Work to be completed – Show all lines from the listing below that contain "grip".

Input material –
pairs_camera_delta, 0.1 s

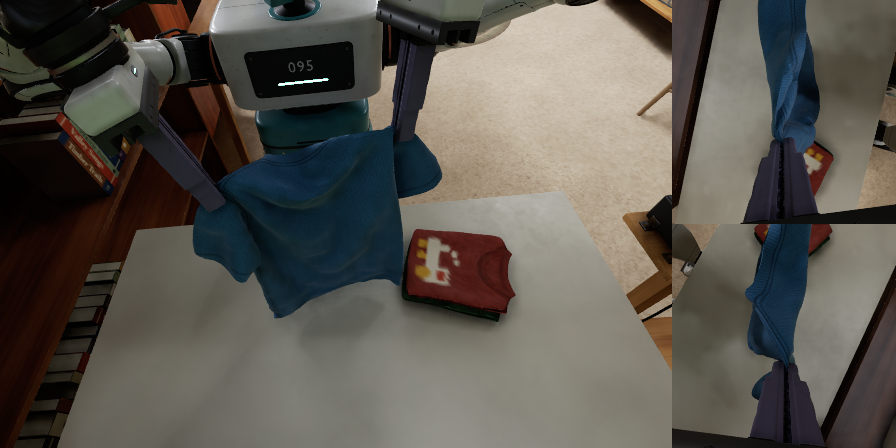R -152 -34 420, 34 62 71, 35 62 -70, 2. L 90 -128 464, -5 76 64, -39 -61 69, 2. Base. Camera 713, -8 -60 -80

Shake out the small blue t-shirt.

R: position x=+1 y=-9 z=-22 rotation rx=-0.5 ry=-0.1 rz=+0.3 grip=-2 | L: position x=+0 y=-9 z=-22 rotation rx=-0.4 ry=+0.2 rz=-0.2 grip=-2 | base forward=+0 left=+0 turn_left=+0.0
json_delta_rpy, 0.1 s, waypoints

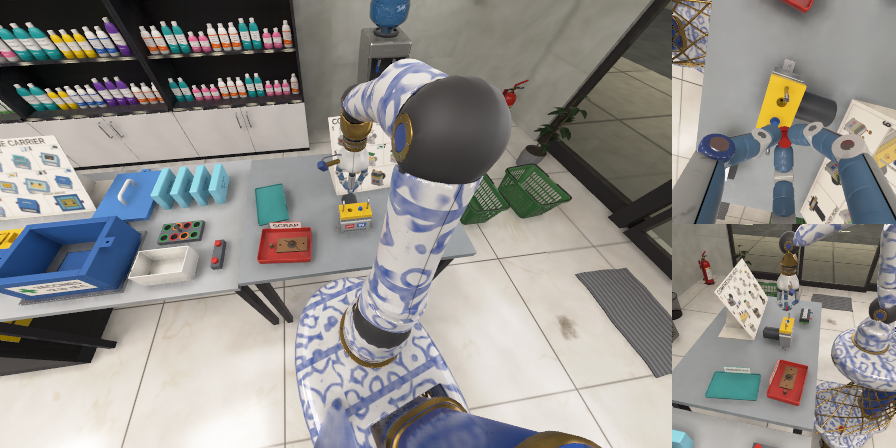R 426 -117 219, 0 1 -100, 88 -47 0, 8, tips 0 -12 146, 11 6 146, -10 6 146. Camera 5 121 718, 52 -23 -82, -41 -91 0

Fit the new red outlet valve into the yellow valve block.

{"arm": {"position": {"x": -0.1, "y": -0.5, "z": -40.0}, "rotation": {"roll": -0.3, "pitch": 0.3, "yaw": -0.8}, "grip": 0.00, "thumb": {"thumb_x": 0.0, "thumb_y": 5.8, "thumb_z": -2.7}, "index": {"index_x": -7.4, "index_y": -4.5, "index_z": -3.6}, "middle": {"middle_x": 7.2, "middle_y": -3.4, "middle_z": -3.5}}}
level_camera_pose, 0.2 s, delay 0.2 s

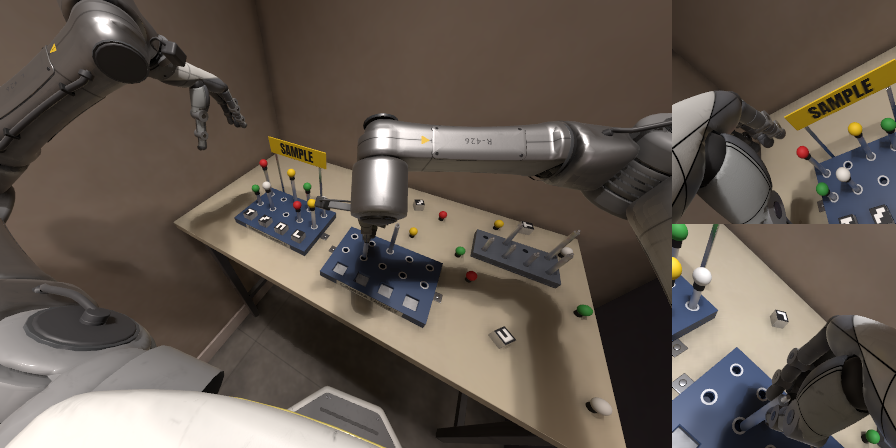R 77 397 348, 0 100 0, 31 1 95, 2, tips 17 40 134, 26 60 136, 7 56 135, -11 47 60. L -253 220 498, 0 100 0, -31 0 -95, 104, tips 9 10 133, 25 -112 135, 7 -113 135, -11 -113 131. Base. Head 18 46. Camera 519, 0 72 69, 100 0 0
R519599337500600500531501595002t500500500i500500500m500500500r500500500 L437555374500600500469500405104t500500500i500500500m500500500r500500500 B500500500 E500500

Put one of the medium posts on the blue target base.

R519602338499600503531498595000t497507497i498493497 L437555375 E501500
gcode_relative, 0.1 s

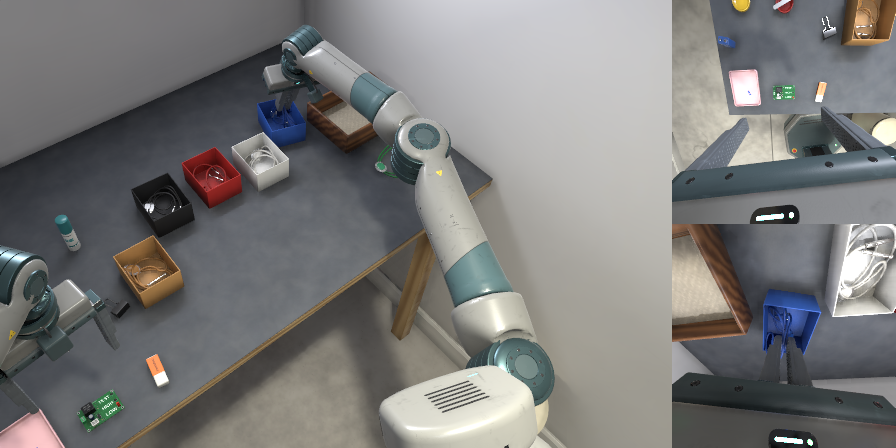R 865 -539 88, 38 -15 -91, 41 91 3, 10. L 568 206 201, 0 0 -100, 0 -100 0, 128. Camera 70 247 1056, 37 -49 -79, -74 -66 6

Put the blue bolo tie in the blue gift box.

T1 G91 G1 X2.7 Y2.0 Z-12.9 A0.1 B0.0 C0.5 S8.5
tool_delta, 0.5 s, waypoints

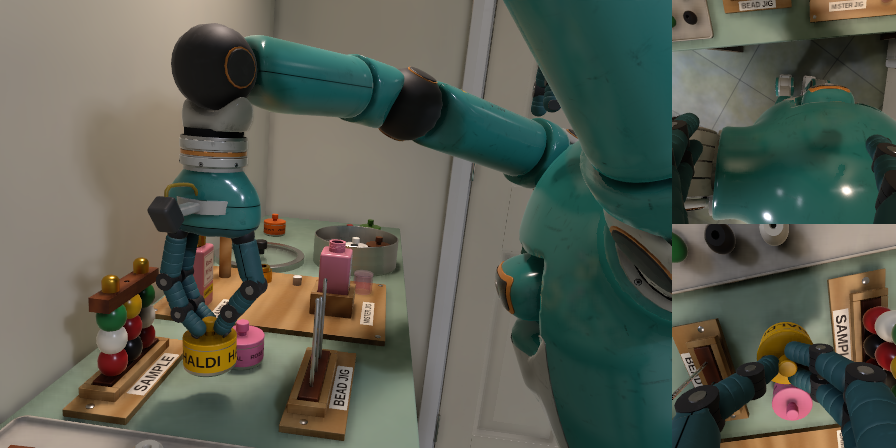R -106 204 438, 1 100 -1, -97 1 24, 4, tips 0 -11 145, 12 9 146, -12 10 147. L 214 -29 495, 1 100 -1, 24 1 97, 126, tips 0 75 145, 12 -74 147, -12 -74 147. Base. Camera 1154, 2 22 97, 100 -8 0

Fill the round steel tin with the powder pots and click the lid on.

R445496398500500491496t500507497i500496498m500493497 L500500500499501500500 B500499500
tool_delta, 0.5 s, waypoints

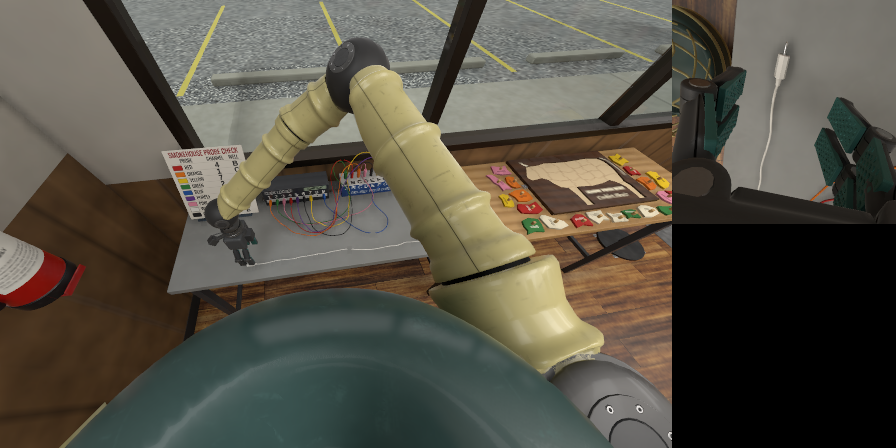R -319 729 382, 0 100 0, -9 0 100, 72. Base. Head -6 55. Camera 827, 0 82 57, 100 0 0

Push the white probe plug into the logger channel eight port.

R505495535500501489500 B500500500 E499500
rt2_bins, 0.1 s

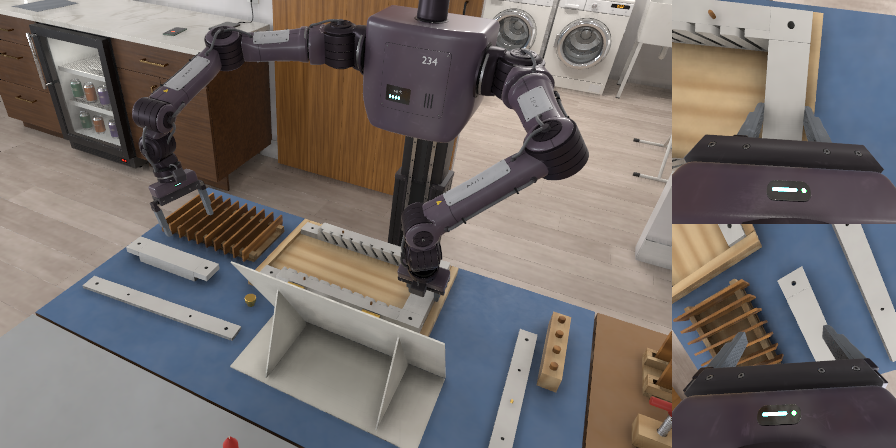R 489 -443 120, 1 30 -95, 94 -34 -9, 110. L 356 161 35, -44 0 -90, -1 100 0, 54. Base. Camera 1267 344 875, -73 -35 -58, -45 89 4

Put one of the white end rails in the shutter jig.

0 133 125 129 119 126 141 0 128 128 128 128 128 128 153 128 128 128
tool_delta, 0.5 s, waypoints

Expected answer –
R: position x=+1 y=-9 z=-22 rotation rx=-0.5 ry=-0.1 rz=+0.3 grip=-2 | L: position x=+0 y=-9 z=-22 rotation rx=-0.4 ry=+0.2 rz=-0.2 grip=-2 | base forward=+0 left=+0 turn_left=+0.0
{"arm": {"position": {"x": -0.1, "y": -0.5, "z": -40.0}, "rotation": {"roll": -0.3, "pitch": 0.3, "yaw": -0.8}, "grip": 0.00, "thumb": {"thumb_x": 0.0, "thumb_y": 5.8, "thumb_z": -2.7}, "index": {"index_x": -7.4, "index_y": -4.5, "index_z": -3.6}, "middle": {"middle_x": 7.2, "middle_y": -3.4, "middle_z": -3.5}}}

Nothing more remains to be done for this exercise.